For a moment, silence weighed on us both. Finally, I spread my hands out before her. “What can I do for you, Mrs.…”

“Lockerby,” she reminded me, reaching for the package. She slid it toward me. “I wanted to give you this. It’s been in my parents’ attic for years, and when they finally sold the house a couple of months ago, I found it in one of the boxes they sent me. Daniel was very proud of it, and it just didn’t feel right to throw his painting away.”

“A painting?” I asked.

“He told me once that painting it had been one of the most important things he ever did.”

It was hard for me to grasp her meaning. “You’re saying that Daniel painted something?”

She nodded. “In Tennessee. He told me that he painted it while living at the group home.
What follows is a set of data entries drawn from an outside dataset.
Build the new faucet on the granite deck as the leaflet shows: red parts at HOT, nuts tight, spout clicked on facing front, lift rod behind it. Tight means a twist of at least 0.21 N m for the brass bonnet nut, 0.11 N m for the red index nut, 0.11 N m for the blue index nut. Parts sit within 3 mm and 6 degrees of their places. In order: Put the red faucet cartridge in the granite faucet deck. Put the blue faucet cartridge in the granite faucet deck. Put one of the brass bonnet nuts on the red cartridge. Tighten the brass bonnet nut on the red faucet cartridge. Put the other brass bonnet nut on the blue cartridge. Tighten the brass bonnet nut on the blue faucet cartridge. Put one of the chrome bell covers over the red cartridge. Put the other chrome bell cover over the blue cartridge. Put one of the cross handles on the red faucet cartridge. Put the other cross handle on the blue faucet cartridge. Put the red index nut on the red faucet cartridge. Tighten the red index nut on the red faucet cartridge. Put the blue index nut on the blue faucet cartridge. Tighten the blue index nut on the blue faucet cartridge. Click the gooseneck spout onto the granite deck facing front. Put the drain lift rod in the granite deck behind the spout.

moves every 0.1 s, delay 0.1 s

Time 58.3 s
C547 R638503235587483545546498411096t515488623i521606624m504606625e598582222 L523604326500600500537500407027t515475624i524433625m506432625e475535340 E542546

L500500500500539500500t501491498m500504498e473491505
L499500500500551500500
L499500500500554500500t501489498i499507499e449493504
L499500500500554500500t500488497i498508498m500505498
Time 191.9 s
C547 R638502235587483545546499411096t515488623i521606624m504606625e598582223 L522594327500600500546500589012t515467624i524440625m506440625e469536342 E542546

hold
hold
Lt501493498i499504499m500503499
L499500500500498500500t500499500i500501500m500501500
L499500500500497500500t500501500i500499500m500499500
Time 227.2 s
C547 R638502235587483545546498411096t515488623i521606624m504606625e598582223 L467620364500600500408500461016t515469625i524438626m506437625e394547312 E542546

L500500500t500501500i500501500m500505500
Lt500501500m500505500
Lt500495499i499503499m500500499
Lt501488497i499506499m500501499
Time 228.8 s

An artist who volunteered there helped him with it.”

“Please,” I said, suddenly raising my hand. “I don’t understand any of this. Can you just start at the beginning and tell me about Daniel? My wife always wondered what happened to him.”

She hesitated. “I’m not sure how much I can really tell you. I didn’t meet him until we were in college, and he never talked much about his past. It’s been a long time.”

I stayed quiet, willing her to continue. She seemed to be searching for the right words, picking at a loose thread in the hem of her blouse. “All I know is the little he did tell me,” she began. “He said his parents had died and that he lived with his stepbrother and his wife somewhere around here, but they lost the farm and ended up moving to Knoxville, Tennessee. The three of them lived in their pickup truck for a while, but then the stepbrother got arrested for something and Daniel ended up in a group home. He lived there and did well enough in school to earn an academic scholarship to the University of Tennessee… we started dating when we were seniors, both majoring in international relations. Anyway, a few months after graduation, before we headed off to the Peace Corps, we got married. That’s really all I know. Like I said, he didn’t talk much about his past – it sounded like a difficult childhood and I think it was painful for him to relive it.”

I tried to digest all this, trying to picture the trajectory of Daniel’s life. “What was he like?” I pressed.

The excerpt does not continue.